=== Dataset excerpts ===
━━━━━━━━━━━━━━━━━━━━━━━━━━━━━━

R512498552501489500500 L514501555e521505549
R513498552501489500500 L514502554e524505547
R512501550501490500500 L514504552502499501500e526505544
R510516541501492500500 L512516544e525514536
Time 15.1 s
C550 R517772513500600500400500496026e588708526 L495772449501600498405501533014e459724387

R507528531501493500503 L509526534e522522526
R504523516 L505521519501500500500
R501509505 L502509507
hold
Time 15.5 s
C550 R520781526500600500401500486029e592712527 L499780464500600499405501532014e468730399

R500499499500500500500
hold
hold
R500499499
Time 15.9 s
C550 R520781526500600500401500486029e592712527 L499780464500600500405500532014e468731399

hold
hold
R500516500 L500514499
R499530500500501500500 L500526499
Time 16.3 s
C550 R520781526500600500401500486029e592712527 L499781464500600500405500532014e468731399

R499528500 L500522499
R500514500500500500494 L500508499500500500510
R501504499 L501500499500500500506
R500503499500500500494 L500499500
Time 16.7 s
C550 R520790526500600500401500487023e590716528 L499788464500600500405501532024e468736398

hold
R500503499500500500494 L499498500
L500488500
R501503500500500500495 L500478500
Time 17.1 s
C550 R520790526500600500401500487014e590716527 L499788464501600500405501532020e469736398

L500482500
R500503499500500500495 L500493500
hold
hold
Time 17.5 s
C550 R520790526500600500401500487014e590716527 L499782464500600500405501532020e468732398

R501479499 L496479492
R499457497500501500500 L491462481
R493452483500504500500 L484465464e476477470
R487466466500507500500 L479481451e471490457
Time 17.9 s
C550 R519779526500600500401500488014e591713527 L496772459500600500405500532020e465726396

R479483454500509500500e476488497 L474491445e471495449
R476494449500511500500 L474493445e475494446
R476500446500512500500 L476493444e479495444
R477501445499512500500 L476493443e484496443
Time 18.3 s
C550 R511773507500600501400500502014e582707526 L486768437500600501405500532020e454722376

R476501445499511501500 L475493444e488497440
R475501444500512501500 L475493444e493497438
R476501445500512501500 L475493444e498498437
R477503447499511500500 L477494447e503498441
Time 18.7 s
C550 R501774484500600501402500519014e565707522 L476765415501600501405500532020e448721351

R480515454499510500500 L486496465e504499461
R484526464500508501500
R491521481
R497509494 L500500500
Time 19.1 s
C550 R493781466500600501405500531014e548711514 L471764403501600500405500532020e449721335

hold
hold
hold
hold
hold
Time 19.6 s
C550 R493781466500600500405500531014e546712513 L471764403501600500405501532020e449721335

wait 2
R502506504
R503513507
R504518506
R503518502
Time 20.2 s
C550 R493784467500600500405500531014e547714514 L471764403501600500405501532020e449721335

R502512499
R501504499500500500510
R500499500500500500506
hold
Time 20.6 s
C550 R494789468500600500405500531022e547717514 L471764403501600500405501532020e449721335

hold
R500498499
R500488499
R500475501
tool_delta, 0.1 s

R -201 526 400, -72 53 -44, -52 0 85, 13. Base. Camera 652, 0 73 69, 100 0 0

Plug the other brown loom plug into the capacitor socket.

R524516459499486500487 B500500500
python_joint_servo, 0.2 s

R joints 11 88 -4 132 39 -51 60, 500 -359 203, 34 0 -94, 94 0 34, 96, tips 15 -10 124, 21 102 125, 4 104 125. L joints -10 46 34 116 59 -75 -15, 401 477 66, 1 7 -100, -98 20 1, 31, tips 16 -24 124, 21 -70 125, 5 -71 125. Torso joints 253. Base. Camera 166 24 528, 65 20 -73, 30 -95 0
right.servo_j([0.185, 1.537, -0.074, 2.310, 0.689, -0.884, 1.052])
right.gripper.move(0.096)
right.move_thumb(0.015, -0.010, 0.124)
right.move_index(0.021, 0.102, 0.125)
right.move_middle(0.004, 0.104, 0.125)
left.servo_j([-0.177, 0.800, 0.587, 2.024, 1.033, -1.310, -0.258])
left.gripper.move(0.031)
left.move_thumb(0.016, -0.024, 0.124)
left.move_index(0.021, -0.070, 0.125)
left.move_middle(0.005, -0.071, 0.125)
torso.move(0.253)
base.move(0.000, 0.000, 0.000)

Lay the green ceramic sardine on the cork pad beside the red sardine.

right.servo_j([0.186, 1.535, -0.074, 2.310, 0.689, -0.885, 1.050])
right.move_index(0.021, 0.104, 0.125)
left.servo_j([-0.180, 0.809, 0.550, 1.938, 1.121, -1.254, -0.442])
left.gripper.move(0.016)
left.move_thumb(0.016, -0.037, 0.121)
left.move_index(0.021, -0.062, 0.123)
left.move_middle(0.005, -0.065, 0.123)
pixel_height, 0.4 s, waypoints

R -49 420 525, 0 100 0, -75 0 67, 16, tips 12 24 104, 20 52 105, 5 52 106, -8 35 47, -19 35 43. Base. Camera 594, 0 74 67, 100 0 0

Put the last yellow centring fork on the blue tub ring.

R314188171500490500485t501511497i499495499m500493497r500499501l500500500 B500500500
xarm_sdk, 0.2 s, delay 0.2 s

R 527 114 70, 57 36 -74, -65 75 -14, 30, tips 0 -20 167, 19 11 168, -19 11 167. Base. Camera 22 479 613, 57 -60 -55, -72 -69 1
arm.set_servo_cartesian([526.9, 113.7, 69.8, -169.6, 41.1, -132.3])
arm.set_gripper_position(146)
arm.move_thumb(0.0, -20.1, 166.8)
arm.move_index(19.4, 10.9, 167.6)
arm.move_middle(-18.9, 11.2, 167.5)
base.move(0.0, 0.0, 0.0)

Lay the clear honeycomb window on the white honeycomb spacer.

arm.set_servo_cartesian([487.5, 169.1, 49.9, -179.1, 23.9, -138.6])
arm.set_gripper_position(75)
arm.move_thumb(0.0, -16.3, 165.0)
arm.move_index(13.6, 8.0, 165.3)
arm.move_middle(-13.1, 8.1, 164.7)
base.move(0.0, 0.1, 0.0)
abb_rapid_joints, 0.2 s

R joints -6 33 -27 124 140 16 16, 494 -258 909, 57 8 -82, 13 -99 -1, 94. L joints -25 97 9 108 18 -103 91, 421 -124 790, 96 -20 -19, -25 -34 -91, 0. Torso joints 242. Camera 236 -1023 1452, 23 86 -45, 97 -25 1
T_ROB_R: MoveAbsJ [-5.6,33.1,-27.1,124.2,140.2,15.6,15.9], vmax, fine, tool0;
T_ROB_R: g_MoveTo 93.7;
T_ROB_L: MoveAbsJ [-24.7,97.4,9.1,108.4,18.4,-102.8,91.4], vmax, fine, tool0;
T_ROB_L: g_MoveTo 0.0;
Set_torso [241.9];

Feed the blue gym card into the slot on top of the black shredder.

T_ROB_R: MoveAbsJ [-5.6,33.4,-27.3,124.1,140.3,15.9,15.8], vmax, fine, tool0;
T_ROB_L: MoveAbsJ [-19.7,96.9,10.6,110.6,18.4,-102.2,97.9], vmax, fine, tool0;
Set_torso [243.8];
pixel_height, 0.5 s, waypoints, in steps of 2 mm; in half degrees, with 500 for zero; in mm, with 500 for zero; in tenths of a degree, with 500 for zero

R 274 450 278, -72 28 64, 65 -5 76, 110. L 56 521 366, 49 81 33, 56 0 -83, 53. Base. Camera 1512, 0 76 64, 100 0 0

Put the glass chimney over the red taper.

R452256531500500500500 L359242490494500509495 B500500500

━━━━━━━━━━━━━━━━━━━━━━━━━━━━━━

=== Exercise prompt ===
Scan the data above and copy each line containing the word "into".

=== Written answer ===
Plug the other brown loom plug into the capacitor socket.
Feed the blue gym card into the slot on top of the black shredder.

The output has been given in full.